Eiwitten
Vandaag gaan we het hebben over eiwitten, en de verdeling van de koolhydraten, eiwitten en vetten in je voeding.
Kijk hier de video van vandaag:
Eiwitten vinden we in veel producten zoals vlees, vis melk, kaas en eieren. Maar eiwitten zitten ook in brood, graanproducten, noten en bijvoorbeeld paddenstoelen. Je kunt ze ook nog onderverdelen in dierlijke en plantaardige eiwitten.
Ons lichaam bestaat voor 17 procent uit eiwitten. Je moet hierbij niet alleen denken aan botten, haren, nagels, bloed, spieren en organen maar ook aan de hormonen en enzymen in ons lichaam, waar eiwitten onderdeel van zijn.
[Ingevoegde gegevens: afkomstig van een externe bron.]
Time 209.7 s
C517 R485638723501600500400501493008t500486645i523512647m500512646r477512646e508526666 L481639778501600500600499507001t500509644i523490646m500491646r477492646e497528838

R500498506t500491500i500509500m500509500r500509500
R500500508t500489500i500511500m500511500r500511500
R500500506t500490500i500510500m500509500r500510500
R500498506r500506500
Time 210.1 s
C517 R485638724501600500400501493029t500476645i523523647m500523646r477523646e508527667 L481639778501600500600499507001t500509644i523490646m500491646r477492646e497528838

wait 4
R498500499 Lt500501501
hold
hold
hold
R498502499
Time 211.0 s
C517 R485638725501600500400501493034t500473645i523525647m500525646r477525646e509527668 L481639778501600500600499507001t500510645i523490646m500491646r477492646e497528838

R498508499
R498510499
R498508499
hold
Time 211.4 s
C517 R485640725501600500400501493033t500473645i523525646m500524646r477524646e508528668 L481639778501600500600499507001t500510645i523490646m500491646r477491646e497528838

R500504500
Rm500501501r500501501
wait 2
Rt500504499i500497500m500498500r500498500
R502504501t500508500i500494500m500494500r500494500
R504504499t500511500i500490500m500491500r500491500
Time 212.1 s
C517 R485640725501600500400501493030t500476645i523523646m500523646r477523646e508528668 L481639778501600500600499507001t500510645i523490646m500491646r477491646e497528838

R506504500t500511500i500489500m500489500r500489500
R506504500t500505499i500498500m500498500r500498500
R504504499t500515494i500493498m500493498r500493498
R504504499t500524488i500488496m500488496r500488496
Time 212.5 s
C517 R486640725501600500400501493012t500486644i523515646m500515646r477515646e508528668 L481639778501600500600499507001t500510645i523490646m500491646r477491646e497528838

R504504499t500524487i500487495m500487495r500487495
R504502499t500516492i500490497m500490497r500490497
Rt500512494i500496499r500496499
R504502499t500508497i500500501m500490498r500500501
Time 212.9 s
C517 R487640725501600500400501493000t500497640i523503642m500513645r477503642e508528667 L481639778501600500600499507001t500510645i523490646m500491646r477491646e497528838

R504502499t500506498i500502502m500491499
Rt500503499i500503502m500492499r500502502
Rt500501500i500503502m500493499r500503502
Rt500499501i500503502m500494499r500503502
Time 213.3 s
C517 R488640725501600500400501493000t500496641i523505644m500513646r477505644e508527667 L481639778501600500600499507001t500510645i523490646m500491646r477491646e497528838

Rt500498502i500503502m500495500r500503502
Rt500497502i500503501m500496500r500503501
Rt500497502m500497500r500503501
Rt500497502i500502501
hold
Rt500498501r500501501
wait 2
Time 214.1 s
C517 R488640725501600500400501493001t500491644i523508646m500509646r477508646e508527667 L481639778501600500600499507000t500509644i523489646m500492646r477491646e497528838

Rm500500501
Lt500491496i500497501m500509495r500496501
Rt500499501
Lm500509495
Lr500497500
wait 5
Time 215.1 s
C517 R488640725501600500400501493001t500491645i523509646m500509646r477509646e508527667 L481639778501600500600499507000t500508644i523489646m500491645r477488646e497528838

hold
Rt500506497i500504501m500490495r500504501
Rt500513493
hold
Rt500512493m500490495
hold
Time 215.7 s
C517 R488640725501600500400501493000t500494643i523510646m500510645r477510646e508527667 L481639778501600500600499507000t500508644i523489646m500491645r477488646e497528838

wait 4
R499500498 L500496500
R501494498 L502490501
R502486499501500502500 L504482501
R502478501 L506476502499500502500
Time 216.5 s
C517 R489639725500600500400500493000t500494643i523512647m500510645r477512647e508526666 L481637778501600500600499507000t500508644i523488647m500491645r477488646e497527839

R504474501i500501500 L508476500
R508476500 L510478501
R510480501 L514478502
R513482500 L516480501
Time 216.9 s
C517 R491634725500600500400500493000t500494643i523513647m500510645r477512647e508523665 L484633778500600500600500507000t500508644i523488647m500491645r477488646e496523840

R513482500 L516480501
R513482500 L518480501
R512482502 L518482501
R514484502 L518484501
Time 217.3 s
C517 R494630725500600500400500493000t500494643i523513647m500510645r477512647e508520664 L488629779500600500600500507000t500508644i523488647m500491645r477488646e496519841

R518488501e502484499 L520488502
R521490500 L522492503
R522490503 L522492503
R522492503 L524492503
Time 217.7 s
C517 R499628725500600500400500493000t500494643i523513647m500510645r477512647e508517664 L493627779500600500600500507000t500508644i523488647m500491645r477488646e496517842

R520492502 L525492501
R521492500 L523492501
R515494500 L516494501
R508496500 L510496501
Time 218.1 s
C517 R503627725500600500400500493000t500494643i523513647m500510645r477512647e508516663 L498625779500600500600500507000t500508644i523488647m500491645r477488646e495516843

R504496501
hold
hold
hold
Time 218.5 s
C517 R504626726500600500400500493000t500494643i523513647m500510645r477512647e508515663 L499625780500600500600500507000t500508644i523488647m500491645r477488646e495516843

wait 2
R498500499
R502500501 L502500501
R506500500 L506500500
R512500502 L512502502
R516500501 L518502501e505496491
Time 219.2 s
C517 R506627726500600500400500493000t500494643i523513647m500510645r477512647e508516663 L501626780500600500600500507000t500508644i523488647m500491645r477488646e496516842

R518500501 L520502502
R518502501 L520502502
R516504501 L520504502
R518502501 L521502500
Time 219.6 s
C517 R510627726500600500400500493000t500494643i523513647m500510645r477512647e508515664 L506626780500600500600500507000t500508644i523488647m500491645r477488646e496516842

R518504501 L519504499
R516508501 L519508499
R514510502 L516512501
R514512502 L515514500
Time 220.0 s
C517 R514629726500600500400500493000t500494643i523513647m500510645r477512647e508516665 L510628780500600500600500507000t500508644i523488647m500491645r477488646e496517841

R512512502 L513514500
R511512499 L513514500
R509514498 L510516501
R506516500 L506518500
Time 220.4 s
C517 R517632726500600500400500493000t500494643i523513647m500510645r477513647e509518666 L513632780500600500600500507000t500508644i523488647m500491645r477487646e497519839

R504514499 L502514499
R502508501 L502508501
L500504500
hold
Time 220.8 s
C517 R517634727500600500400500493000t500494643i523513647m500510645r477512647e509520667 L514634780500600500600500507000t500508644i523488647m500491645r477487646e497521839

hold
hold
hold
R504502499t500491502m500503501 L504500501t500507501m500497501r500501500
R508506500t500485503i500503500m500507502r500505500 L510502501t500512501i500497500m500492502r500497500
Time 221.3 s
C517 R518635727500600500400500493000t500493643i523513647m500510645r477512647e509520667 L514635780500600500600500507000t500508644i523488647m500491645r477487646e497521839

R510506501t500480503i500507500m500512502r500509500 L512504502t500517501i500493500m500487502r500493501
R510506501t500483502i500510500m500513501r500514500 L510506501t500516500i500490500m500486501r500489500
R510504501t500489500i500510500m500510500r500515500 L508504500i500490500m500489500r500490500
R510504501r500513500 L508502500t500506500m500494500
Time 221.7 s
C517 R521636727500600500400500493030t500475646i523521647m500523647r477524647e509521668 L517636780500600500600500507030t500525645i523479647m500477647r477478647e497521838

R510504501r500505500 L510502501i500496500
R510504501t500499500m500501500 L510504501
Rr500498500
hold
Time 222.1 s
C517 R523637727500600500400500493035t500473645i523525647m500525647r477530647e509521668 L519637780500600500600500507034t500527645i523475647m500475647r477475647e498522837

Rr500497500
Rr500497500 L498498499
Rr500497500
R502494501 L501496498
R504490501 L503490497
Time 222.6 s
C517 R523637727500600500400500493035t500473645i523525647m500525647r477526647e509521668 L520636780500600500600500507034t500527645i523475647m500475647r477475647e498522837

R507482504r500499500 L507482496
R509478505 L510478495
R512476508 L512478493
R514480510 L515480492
Eiwitten spelen een belangrijke rol als:
• bouwstof;
• aanmaak van enzymen, hormonen en antistoffen;
• transportmiddel;
• het overdragen van prikkels en signalen;
• brandstof.
Eiwit als bouwstof is niet alleen nodig voor de groei maar ook voor de vervanging van beschadigde cellen. Het is belangrijk bij de aanmaak van enzymen die op hun beurt weer nodig zijn voor de afbraak van voedingstoffen (de spijsvertering) en bij de opname van de voedingsstoffen.
Het lichaam produceert hormonen die een rol spelen bij veel verschillende lichaamsprocessen. Eiwitten zijn nodig bij deze productie, net als bij de aanmaak van antistoffen.
Eiwitten zijn ook een transportmiddel. Eiwitten helpen bij het transporteren van voedingsstoffen en zuurstof door ons lichaam. Ze binden zich aan de stof of gaan om de stof heen zitten. De stof wordt zo vervoerd door het lichaam.
We kennen tweeëntwintig aminozuren, dit zijn dus verschillende soorten eiwitten.
Het lichaam maakt aminozuren zelf aan (de niet essentiële aminozuren) of neemt de 12 essentiële aminozuren op via de voeding. Er zijn dertien niet essentiële en negen essentiële aminozuren.
Als je een dag geen vlees of zuivel eet, is het dus goed om te weten uit welke voeding je nog meer eiwitten kunt halen. Voldoende plantaardige eiwitten vind je in hennepzaad, quinoa, groenten, peulvruchten, tempé, zaden, pitten, noten, spirulina en eiwit uit plantaardiger proteïnepoeder.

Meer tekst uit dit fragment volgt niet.